The purpose of this appeal is to obtain an order in the nature of mandamus commanding the Collector of Imposts, who is the respondent, to assess stamp duty upon a transfer of certain lands to the prosecutor, which is the appellant, and to do so upon the footing of its being a transfer on sale at the consideration named therein. The instrument is expressed as an ordinary transfer in consideration of a payment of £50,000. In fact it was made in fulfilment of an agreement under seal made some years before between the registered proprietor of the lands and the prosecutor, which is a proprietary company. By the agreement the company acknowledged that it purchased the lands and some personal property at prices set out in a schedule, amounting to £80,000. The sale prices assigned to the lands amounted to £50,000, the sum stated as the consideration for the transfer. The registered proprietor or vendor declared by the agreement that he held the properties on behalf of the company and agreed to transfer and deal with them as the company should direct. The company allotted to the vendor 80,000 shares of £1 each in its capital, fully paid, and thus satisfied the price. On inquiries made the Collector of Imposts formed the view that the value of the lands at the time of the agreement was a great deal more than £50,000. He adopted £76,000 as the estimated value. He expressed an intention or desire of charging the instrument described as an agreement with stamp duty as a deed of settlement or gift.
Under par. IX. of the Third Schedule of the Stamps Act 1928 Vict. duty is imposed under this heading upon documents falling under either of two clauses, which have been found very difficult of application. They are as follows:—"(1) Any instrument other than a will or codicil whether voluntary or upon any good or valuable consideration other than a bona-fide adequate pecuniary consideration whereby any property is settled or agreed to be settled in any manner whatsoever, or is given or agreed to be given in any manner whatsoever, such instrument not being made before and in consideration of marriage. (2) Any instrument declaring that the property vested in the person executing the same shall be held in trust for the person or persons mentioned therein, but not including religious, charitable, or educational trusts."
The collector manifested a preference for including the agreement under the first clause, no doubt on the view that the consideration, if pecuniary, was inadequate. But it is easy to see that the words of the second clause, if taken literally and without qualification, also give him a foothold.
The first clause, which has often been under judicial consideration, was examined in this court in Collector of Imposts (Vict.) v. Peers[6]. The judgments in that case should be read with the reasons given in the Supreme Court for the decision that was reversed[7]. Stated generally, their effect is that, although to fall under the first clause of par. IX., an instrument must be one "whereby ... property is settled or agreed to be settled ... or is given or agreed to be given," yet the meaning of these expressions is enlarged by the preceding reference to good or valuable consideration. The judgments do not, however, go the length of suggesting that clause 1 of par. IX. includes a transaction otherwise presenting the features which would bring the transfer or conveyance carrying it to completion under par. VI. (a) as a "conveyance or transfer on sale of real property" whenever it is found that the pecuniary consideration is inadequate or that it has been deliberately understated or, that, in such a case as the present case where its low monetary expression is possibly of not much substantial importance or consequence to the party, the consideration has been fixed at a low figure.

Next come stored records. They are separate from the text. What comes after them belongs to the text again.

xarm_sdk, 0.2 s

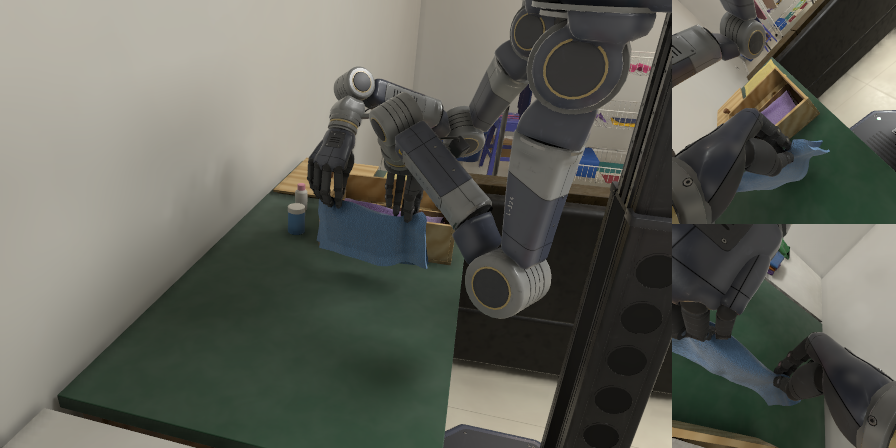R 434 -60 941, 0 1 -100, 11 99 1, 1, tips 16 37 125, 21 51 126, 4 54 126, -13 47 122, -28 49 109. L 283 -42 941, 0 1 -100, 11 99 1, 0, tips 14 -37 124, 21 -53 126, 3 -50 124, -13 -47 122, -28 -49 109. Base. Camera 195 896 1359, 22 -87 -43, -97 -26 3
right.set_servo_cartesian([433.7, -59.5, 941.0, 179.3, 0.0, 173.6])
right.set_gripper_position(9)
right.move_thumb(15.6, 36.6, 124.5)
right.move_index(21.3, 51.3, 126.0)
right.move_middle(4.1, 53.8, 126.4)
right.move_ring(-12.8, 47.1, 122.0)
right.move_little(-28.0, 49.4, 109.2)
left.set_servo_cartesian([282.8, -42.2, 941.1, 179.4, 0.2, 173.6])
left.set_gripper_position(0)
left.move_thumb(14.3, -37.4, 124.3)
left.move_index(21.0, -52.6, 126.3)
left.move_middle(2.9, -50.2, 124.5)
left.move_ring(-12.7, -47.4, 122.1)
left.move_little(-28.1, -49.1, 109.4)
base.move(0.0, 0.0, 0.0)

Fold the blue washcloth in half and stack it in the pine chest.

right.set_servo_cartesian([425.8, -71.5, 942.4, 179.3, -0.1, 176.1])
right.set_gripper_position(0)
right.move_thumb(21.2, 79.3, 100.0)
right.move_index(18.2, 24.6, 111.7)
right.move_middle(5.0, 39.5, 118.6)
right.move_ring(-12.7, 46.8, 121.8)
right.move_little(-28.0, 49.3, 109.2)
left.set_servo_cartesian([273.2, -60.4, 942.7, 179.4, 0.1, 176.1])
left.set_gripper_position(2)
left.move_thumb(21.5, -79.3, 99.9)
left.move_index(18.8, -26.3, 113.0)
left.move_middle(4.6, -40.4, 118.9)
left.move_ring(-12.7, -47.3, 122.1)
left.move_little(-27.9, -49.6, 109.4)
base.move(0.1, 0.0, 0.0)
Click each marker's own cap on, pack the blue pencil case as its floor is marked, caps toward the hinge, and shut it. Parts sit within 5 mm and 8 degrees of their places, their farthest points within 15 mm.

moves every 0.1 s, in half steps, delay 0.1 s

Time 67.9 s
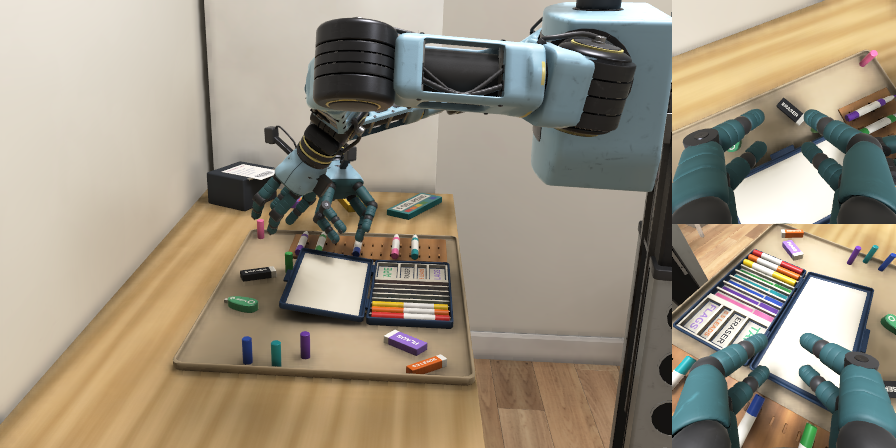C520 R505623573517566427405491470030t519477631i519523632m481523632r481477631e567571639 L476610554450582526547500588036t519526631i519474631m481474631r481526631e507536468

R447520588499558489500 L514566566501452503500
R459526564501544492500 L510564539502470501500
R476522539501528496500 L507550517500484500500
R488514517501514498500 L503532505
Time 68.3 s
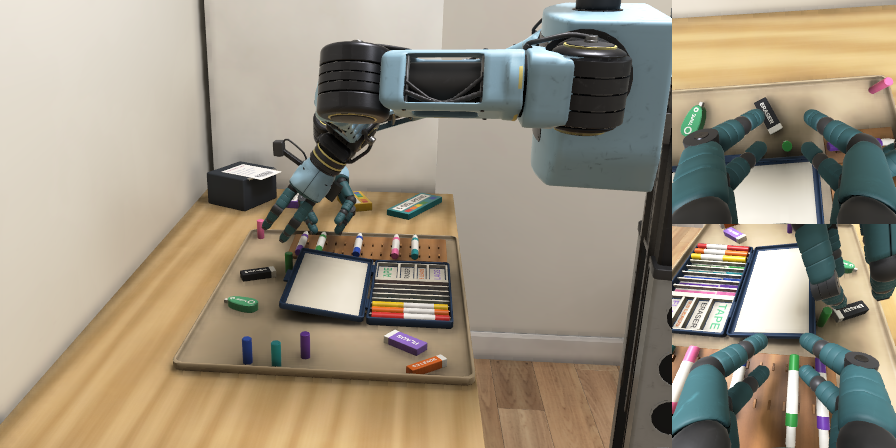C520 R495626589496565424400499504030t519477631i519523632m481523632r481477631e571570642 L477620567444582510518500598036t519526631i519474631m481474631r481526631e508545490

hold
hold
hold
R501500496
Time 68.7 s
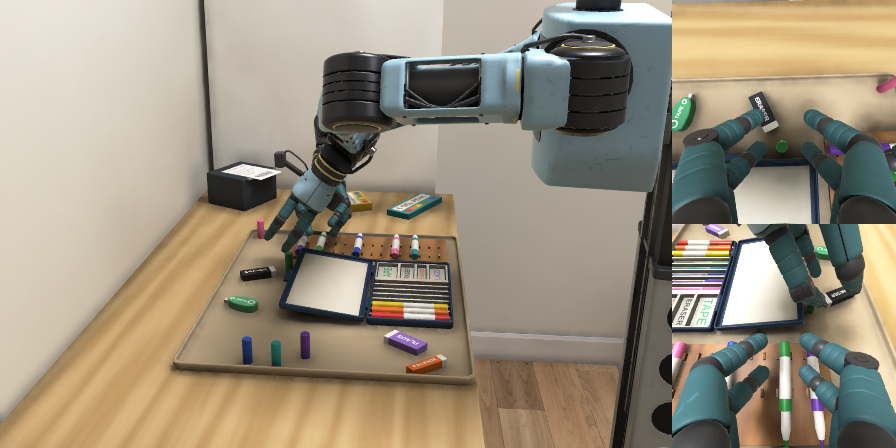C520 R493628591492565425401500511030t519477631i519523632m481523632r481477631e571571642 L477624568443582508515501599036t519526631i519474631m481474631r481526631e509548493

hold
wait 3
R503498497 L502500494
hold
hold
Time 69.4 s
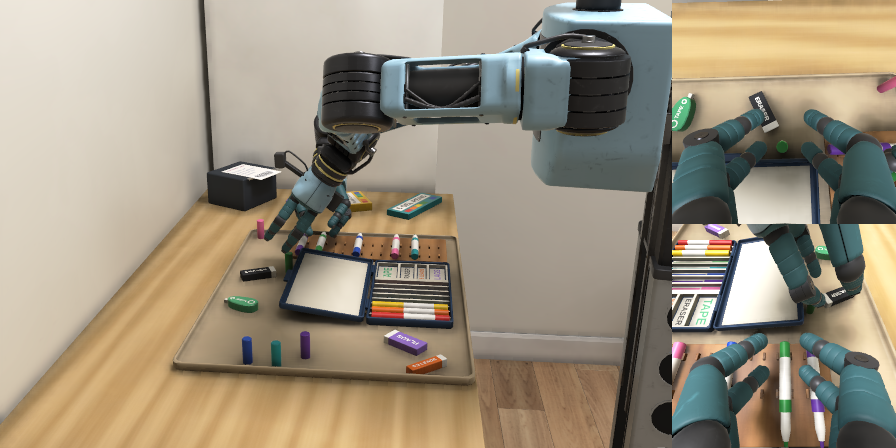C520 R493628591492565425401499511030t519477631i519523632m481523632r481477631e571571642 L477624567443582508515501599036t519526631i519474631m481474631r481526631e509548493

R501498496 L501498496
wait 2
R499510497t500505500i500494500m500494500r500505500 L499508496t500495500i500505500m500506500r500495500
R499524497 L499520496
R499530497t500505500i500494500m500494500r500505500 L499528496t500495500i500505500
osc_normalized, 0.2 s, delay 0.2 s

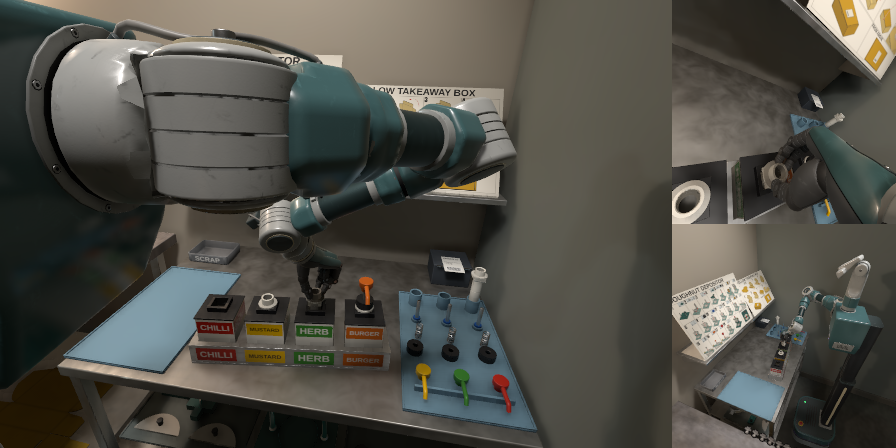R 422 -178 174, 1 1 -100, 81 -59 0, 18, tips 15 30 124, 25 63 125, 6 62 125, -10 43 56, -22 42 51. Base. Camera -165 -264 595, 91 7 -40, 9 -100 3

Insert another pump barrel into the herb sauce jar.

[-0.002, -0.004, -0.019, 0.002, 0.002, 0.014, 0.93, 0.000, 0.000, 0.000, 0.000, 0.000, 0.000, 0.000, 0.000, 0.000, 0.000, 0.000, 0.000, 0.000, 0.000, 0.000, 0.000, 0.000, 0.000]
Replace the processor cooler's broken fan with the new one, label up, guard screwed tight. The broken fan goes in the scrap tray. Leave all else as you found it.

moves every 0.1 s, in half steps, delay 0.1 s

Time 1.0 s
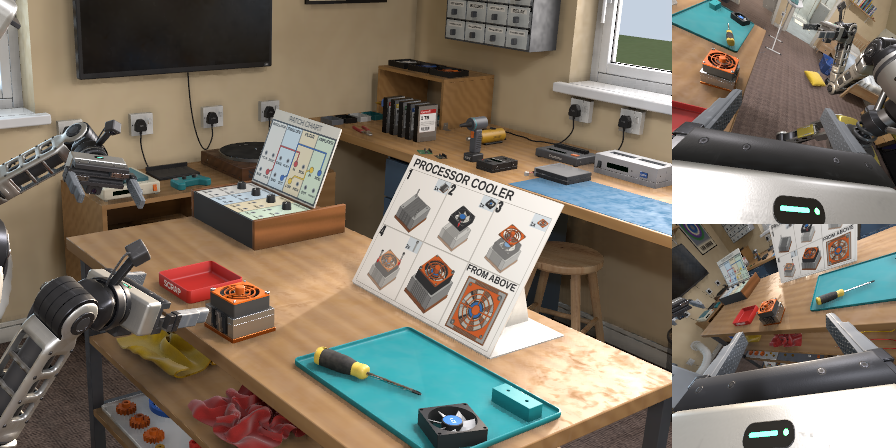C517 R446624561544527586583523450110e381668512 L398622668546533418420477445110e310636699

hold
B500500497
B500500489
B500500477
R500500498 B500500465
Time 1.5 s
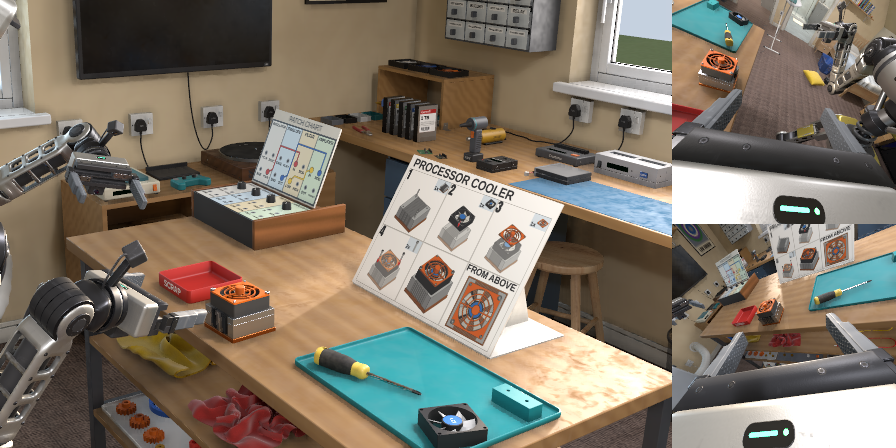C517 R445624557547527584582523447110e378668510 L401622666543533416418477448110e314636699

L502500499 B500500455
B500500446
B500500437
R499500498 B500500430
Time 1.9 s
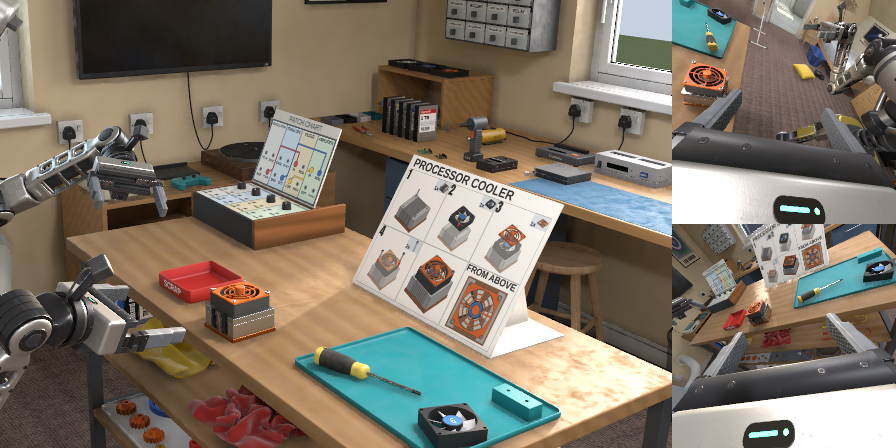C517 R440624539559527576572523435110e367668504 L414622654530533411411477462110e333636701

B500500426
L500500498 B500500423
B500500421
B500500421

The second clause of par. IX. has not received the same consideration in the courts. But it is apparent that arguments may be advanced against including under it not merely voluntary trusts but all declarations of trust, although forming part of a business transaction and made for valuable consideration.
The company had submitted the transfer to the Collector of Imposts for assessment of duty thereon. This was done under secs. 32 and 36. Under those provisions, where an application is made to him, it becomes his duty to express his opinion whether the instrument is chargeable with duty and with what amount of duty it is so chargeable. When the collector has assessed the duty in accordance with his opinion, the instrument may be stamped with a particular stamp denoting that it is duly stamped, and this is conclusive for all purposes.
Under sec. 33 a person dissatisfied with his opinion may appeal to the Supreme Court. The procedure is not very satisfactory. But it is clear that a means is given of obtaining a judicial determination of the liability of an instrument to stamp duty and of the amount for which it is liable. A condition imposed by sec. 33 upon the right of appeal is that the duty assessed by the collector should first be paid. The collector refused to express an opinion in respect of the transfer submitted. He so refused on the ground that it was the antecedent agreement which ought to be stamped. This, however, the taxpayer refused to submit for his opinion.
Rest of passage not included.